To my annoyance, I found that Lionel Holland, with whom I did not know my friend was acquainted, was of the party. We welcomed each other with outward civility, but I saw danger in his eye.

The supper passed off pleasantly enough, and afterwards we took hansoms and drove to my friend’s rooms. I escorted a chorus-girl from the Frivolity, a particular friend of mine, with whom I was making desperate attempts to keep on terms of intimacy. Our hansom broke down, and my little friend, nervous and hysterical, fainted. I carried her into the vestibule of a well-known club, where, with the aid of brandy, she was brought round, and after ten minutes or so declared that she had no intention of going home, but asked me to take her on to join the others. We found them wondering what had happened to us, and in the excitement of detailing the scene I did not notice that the manner of the others had perceptibly changed towards me.

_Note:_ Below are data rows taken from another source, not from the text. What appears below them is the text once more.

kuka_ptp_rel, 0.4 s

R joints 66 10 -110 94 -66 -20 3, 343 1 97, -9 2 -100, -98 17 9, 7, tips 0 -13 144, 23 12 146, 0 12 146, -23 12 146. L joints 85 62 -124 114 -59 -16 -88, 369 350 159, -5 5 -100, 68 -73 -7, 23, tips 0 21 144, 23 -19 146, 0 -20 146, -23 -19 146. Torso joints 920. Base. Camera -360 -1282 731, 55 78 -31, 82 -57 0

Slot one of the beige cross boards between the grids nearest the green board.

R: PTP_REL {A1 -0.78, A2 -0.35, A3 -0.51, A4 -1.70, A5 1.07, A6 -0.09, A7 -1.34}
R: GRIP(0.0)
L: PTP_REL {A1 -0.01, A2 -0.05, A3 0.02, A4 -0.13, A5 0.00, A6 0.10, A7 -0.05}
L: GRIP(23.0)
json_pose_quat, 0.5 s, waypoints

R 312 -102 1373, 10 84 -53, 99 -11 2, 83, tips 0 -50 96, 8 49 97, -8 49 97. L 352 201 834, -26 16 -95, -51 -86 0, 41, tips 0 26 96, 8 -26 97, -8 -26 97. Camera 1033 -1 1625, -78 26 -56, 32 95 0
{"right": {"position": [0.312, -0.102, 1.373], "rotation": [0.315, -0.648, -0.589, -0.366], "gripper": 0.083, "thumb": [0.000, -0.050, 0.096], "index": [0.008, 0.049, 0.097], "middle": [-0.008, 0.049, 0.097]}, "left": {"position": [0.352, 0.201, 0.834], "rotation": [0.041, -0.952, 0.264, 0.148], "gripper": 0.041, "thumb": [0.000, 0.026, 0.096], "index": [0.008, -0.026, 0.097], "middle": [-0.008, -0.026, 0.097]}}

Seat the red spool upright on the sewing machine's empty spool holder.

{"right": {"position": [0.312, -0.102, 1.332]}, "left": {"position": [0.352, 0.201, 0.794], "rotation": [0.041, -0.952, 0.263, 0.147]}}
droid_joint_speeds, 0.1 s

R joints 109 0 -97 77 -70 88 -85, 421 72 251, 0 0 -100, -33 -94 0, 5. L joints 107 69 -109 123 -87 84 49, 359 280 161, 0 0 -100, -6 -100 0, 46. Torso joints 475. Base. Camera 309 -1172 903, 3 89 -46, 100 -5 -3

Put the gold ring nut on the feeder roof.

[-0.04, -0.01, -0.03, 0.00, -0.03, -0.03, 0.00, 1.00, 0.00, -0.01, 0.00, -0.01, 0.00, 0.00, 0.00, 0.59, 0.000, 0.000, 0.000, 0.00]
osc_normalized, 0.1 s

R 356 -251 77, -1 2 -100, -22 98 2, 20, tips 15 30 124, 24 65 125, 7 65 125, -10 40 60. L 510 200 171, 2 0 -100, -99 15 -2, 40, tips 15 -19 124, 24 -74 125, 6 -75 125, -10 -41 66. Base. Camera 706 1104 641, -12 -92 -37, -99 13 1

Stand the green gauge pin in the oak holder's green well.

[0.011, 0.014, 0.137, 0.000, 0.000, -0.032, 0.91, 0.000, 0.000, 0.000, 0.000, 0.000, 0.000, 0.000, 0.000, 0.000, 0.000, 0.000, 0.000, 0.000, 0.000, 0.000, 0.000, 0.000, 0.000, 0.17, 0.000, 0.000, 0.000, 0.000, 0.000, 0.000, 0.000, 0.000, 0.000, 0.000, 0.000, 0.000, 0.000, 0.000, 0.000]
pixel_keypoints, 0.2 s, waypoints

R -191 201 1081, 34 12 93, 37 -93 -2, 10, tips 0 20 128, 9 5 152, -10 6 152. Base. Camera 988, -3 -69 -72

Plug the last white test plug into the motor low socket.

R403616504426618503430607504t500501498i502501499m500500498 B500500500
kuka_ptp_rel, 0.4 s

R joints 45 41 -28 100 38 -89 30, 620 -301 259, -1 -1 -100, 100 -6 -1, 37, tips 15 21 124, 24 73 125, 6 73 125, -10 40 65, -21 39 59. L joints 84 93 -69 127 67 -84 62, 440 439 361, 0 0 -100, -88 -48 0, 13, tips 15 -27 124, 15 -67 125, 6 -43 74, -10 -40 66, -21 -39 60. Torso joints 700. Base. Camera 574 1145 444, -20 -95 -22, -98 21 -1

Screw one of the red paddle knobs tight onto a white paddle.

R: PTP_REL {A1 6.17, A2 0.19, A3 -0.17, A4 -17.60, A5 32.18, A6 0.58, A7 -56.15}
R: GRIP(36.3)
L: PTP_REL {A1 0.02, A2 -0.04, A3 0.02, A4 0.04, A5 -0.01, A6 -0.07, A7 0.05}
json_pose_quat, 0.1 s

As soon as I detected a certain coolness I realised that Lionel Holland had been saying something to my detriment. The women were especially distant, and I know no class who can make a man feel so unpleasantly that he is not wanted as the sort of female whom my host was entertaining. They have a genius for being cruel to anyone who is going under, and after all, it is not to be wondered at. They themselves have risked too much to care about increasing the odds. In such a mood, however, they are dangerous, for no considerations of breeding restrain them. My own particular friend was taken out of the room by one of the other women, and on her return I could see at once that she had had repeated to her whatever Lionel Holland had said. Her manner became suddenly insolent and aggressive, as if she felt that it was she who had been wronged. Inwardly I quaked, for I knew what she was capable of.

She had taken more wine than was good for her, and was by no means mistress of herself.